Biografi singkat Wayan Suparta
Wayan Suparta lahir di Klungkung, Bali. Sejak 2012 dia menjadi Associate Professor di Space Science Centre (ANGKASA) Universiti Kebangsaan Malaysia (UKM). Sejak 4 April 2017 sampai 16 Juni 2017 dia diangkat sebagai profesor penuh de facto di sana. Kini, Wayan pulang ke Indonesia dan berkarir menjadi pengajar di Univestitas Pembangunan Jaya.
Wayan merupakan tokoh sentral dalam pengembangan konferensi IconSpace dan Konferensi Internasional Teknologi Sains dan Teknologi 2016 tentang Perubahan Iklim (STACLIM) sepanjang karirnya di UKM.
Mantan guru fisika di Malang dan Bandung itu menyelesaikan program diploma pendidikan fisika di IKIP Sanata Dharma, Yogyakarta tahun 1991, lalu meneruskan program sarjananya di kampus yang sama. Tahun 2000, Wayan mendapatkan gelar master of science di Institut Teknologi Bandung (ITB) dengan minat yang sama, fisika. Sembari berkarier sebagai ilmuwan, Wayan menyelesaikan gelar doctoral (PhD) di Universiti Kebangsaan Malaysia. Kariernya sebagai ilmuan fisika elekto moncer di sana.

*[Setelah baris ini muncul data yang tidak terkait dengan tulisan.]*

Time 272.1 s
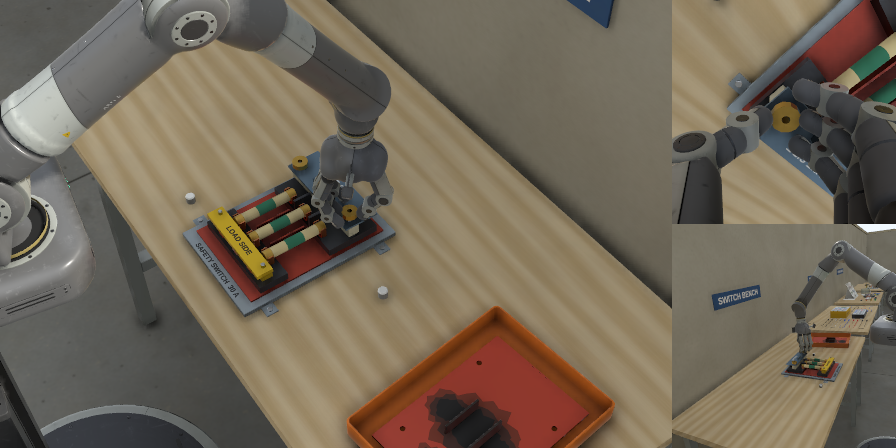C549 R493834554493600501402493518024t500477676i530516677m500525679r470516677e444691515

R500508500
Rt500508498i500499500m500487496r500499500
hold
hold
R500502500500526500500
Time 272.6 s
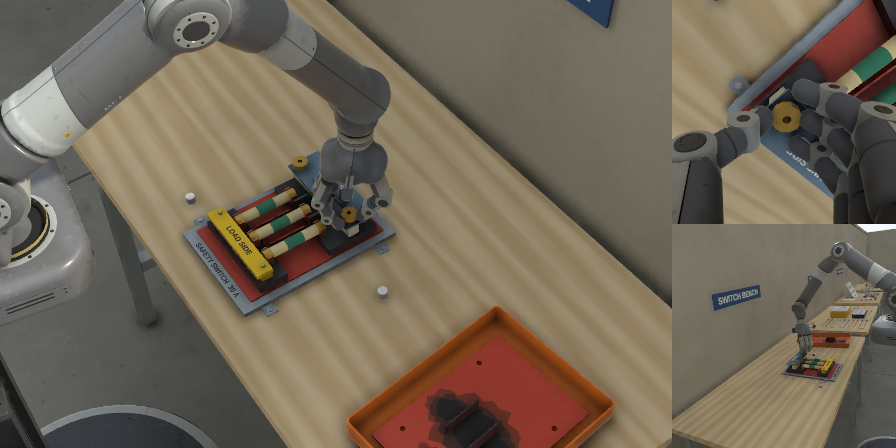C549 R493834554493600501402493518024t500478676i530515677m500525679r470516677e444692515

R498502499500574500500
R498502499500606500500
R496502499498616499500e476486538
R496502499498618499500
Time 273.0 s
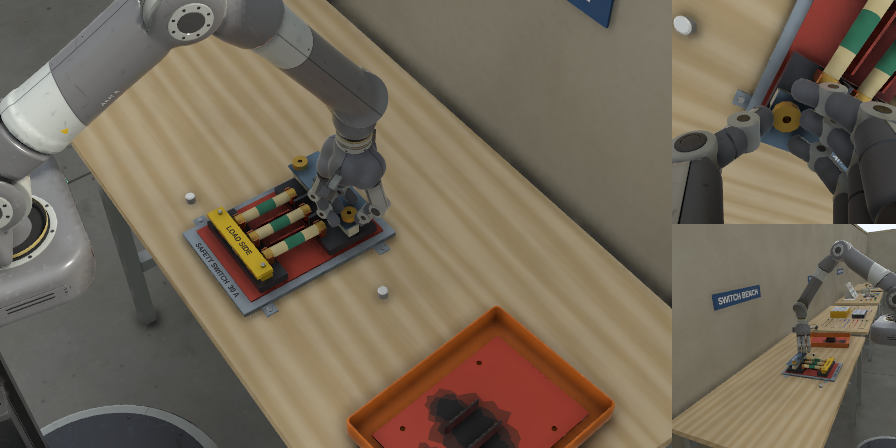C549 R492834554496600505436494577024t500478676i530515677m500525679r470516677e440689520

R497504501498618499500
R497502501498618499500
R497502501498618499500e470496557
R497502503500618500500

Wayan merupakan ilmuan di bidang aplikasi penginderaan satelit jarak jauh untuk studi cuaca antariksa dan iklim, bencana alam, fisika terestrial, dan pemodelan gangguan satelit. Dia adalah ilmuwan Indonesia pertama yang melakukan penelitian tentang Meteorologi Ruang Angkasa di Benua Kutub (Antartika dan Artik).
Wayan merupakan anggota profesional internasional dari Lembaga Geospasial dan Penginderaan Jauh Malaysia (IGRSM), Program Antartika Nasional di Program Riset Antartika Malaysia (MARP), Asosiasi Internasional Ilmu Komputer dan Teknologi Informasi (IACSIT), Institut Teknik Elektro dan Elektronika (IEEE), serta Anggota Senior Masyarakat Teknik Kimia, Biologi & Lingkungan Asia-Pasifik (APCBEES).